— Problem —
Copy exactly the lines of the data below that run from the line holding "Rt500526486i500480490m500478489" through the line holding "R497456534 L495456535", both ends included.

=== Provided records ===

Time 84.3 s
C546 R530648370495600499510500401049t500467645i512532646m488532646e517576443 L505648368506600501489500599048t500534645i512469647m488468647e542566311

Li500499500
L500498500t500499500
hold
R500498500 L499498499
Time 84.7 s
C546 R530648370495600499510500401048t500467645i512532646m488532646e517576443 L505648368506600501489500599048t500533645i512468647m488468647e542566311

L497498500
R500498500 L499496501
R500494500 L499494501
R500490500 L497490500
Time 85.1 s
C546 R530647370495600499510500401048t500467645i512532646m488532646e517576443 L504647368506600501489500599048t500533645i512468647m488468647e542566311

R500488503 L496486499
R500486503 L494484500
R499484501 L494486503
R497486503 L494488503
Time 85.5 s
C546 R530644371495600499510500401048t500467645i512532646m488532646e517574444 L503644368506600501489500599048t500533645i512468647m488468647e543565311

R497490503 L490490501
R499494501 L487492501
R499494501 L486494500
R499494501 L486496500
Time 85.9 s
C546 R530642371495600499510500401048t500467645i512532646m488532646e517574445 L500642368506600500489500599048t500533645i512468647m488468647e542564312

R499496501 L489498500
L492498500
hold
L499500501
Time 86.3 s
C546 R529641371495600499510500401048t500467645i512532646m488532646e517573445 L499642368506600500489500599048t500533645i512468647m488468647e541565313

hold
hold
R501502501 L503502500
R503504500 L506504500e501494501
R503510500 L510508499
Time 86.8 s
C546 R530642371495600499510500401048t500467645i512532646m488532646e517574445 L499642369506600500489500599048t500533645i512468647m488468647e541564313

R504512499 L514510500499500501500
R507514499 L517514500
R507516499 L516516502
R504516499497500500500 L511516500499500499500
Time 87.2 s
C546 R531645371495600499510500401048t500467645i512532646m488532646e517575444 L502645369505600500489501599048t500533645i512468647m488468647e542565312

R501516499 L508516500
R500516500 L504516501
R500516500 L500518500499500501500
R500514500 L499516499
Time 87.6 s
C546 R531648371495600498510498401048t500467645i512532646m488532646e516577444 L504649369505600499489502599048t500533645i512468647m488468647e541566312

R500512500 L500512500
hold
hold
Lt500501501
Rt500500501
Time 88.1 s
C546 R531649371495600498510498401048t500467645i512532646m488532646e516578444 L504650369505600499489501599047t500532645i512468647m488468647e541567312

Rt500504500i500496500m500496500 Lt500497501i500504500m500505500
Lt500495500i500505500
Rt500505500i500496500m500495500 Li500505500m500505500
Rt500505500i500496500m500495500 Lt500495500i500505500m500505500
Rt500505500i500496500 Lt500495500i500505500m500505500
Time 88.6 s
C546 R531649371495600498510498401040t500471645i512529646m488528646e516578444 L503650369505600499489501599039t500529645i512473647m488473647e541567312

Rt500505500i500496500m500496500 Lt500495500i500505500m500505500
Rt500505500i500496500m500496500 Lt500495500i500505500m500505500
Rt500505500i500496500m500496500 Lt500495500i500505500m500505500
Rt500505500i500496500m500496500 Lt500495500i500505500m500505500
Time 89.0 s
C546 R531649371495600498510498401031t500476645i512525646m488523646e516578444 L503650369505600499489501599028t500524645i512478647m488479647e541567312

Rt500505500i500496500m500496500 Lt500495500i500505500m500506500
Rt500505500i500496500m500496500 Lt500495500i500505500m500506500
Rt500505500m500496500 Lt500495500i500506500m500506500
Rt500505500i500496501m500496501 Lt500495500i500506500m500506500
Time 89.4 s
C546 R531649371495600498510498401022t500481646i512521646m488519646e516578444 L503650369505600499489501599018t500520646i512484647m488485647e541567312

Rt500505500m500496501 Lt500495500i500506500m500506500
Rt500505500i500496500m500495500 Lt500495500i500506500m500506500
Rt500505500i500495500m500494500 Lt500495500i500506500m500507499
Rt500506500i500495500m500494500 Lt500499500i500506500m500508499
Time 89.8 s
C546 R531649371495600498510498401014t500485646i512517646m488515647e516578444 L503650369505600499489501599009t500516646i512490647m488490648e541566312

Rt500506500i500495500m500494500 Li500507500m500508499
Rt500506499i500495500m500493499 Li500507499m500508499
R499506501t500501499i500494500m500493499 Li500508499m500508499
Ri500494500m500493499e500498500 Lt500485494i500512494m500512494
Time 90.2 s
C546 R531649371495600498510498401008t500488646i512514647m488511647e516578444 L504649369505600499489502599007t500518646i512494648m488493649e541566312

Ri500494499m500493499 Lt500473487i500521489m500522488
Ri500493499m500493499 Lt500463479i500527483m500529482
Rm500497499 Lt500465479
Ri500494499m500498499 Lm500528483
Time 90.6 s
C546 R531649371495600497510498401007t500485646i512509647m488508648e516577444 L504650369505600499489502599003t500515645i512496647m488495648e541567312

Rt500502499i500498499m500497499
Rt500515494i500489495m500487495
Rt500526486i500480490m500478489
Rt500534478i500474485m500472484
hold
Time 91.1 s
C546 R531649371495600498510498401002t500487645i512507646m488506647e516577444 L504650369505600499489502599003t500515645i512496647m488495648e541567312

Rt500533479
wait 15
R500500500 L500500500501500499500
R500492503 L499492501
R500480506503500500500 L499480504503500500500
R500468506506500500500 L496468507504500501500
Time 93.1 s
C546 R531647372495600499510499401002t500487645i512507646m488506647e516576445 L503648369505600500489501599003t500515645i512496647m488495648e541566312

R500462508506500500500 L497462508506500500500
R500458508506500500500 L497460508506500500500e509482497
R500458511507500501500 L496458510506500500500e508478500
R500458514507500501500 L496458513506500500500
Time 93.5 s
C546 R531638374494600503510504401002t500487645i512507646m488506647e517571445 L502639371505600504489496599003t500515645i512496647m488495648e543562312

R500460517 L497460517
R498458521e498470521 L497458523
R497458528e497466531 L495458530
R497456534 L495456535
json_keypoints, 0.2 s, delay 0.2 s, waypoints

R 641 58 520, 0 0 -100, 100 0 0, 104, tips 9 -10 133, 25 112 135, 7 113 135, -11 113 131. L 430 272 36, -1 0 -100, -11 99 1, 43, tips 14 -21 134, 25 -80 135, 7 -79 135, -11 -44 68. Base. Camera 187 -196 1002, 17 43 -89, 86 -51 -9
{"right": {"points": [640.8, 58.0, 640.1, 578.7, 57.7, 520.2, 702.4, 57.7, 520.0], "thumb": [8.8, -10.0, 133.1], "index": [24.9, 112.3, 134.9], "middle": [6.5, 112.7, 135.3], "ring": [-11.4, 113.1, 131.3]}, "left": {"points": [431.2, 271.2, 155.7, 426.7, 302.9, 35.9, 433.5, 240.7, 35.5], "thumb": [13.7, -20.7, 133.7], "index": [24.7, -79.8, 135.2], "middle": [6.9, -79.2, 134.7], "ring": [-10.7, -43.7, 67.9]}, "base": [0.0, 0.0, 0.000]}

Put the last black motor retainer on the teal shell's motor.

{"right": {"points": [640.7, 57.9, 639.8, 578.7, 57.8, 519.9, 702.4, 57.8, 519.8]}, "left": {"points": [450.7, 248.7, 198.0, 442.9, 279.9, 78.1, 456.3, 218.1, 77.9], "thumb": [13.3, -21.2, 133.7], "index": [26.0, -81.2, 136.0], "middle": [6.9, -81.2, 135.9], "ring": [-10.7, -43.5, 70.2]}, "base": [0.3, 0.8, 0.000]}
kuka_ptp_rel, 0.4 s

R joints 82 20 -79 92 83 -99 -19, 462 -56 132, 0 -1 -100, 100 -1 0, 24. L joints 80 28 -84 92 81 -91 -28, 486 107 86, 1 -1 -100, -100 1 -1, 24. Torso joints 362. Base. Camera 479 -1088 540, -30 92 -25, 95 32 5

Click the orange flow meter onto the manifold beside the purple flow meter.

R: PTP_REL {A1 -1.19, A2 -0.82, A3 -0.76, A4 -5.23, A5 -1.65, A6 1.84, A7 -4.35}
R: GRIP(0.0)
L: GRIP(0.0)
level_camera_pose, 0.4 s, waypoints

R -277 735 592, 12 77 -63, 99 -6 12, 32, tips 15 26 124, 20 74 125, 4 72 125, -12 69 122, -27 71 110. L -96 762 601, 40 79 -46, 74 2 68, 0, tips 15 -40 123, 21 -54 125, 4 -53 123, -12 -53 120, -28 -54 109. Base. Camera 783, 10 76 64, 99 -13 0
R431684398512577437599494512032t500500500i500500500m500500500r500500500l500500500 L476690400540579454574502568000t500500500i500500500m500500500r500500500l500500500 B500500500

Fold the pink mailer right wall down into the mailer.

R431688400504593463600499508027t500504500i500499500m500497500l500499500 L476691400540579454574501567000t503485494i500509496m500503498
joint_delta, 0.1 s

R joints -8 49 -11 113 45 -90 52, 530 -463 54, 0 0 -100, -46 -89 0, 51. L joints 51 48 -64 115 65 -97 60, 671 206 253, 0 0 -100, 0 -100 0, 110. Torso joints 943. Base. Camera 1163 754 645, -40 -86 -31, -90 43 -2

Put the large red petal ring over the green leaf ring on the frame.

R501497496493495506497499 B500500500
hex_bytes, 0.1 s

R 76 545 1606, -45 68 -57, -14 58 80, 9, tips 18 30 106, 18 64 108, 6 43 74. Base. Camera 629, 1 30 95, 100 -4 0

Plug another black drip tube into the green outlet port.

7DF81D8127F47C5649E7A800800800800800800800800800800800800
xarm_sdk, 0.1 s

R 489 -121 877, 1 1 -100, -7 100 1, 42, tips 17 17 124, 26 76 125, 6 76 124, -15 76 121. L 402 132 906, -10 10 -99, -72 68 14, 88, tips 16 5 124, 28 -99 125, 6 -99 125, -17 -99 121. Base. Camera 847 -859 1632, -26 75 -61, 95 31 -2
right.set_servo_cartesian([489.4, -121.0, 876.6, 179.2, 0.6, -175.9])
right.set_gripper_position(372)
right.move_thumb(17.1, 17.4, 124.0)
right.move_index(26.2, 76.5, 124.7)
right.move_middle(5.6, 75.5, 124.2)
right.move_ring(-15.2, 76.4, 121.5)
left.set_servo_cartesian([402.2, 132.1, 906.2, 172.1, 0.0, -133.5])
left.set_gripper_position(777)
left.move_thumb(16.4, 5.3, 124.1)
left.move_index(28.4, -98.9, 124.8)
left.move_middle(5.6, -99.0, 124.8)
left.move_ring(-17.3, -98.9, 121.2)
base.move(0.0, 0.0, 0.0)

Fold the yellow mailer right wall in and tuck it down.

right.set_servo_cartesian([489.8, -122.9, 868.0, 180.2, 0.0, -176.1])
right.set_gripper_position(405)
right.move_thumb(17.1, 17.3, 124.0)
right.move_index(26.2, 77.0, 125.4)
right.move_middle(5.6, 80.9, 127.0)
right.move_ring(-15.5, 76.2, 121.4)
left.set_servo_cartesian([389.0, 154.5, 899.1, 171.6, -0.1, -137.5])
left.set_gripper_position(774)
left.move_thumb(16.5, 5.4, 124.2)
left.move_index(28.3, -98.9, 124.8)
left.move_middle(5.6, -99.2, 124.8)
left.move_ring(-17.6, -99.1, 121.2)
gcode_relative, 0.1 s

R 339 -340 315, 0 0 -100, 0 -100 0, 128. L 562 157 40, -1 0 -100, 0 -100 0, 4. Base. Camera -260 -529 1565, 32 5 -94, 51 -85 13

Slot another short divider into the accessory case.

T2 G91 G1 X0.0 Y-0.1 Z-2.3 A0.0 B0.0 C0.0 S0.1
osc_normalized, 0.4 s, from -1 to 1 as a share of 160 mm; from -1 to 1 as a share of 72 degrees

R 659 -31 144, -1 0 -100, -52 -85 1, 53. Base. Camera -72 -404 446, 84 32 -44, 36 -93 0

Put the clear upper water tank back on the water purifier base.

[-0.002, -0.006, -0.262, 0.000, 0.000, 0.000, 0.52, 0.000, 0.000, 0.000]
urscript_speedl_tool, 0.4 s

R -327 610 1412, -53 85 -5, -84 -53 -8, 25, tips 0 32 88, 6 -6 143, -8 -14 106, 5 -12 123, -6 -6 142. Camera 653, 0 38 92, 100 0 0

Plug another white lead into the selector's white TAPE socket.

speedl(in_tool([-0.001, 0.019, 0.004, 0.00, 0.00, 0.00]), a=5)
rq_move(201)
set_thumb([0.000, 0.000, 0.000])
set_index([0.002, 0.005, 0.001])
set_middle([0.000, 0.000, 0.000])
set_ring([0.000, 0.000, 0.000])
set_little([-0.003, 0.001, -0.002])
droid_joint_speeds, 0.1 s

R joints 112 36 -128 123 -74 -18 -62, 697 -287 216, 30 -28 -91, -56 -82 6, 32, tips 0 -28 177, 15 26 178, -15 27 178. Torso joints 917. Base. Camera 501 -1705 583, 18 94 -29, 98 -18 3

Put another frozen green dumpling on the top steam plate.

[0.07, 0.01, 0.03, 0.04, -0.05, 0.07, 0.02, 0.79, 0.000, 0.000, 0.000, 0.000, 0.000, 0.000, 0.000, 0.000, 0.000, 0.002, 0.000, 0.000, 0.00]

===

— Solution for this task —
Rt500526486i500480490m500478489
Rt500534478i500474485m500472484
hold
Time 91.1 s
C546 R531649371495600498510498401002t500487645i512507646m488506647e516577444 L504650369505600499489502599003t500515645i512496647m488495648e541567312

Rt500533479
wait 15
R500500500 L500500500501500499500
R500492503 L499492501
R500480506503500500500 L499480504503500500500
R500468506506500500500 L496468507504500501500
Time 93.1 s
C546 R531647372495600499510499401002t500487645i512507646m488506647e516576445 L503648369505600500489501599003t500515645i512496647m488495648e541566312

R500462508506500500500 L497462508506500500500
R500458508506500500500 L497460508506500500500e509482497
R500458511507500501500 L496458510506500500500e508478500
R500458514507500501500 L496458513506500500500
Time 93.5 s
C546 R531638374494600503510504401002t500487645i512507646m488506647e517571445 L502639371505600504489496599003t500515645i512496647m488495648e543562312

R500460517 L497460517
R498458521e498470521 L497458523
R497458528e497466531 L495458530
R497456534 L495456535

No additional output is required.